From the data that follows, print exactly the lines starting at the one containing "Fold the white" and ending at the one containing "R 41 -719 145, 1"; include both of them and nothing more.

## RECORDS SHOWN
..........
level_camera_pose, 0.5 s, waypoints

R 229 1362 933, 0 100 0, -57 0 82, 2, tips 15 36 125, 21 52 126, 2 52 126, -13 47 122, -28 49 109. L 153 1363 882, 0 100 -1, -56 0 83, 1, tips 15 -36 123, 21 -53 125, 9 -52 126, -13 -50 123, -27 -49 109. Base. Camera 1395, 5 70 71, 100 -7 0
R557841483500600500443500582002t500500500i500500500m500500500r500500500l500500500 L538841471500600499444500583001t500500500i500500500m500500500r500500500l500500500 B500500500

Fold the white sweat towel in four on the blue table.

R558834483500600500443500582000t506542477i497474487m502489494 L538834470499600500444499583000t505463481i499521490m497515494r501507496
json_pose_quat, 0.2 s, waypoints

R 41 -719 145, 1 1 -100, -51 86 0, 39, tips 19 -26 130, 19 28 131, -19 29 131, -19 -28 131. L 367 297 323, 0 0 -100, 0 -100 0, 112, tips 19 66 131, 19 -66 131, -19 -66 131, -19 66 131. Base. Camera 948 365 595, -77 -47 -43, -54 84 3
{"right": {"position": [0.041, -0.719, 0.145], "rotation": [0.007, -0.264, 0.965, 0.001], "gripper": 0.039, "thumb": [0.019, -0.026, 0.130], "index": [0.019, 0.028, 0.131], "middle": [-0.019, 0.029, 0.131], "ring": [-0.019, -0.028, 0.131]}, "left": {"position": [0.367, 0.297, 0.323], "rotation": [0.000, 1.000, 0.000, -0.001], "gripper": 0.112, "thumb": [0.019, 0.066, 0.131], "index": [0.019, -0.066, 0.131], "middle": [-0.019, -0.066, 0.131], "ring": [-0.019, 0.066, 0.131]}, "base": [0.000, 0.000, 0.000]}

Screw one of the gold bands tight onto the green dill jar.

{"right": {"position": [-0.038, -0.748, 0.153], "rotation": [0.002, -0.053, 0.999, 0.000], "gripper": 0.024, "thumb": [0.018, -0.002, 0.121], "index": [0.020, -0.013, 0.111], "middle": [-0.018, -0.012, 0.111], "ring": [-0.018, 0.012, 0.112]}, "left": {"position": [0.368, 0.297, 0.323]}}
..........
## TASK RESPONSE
Fold the white sweat towel in four on the blue table.

R558834483500600500443500582000t506542477i497474487m502489494 L538834470499600500444499583000t505463481i499521490m497515494r501507496
json_pose_quat, 0.2 s, waypoints

R 41 -719 145, 1 1 -100, -51 86 0, 39, tips 19 -26 130, 19 28 131, -19 29 131, -19 -28 131. L 367 297 323, 0 0 -100, 0 -100 0, 112, tips 19 66 131, 19 -66 131, -19 -66 131, -19 66 131. Base. Camera 948 365 595, -77 -47 -43, -54 84 3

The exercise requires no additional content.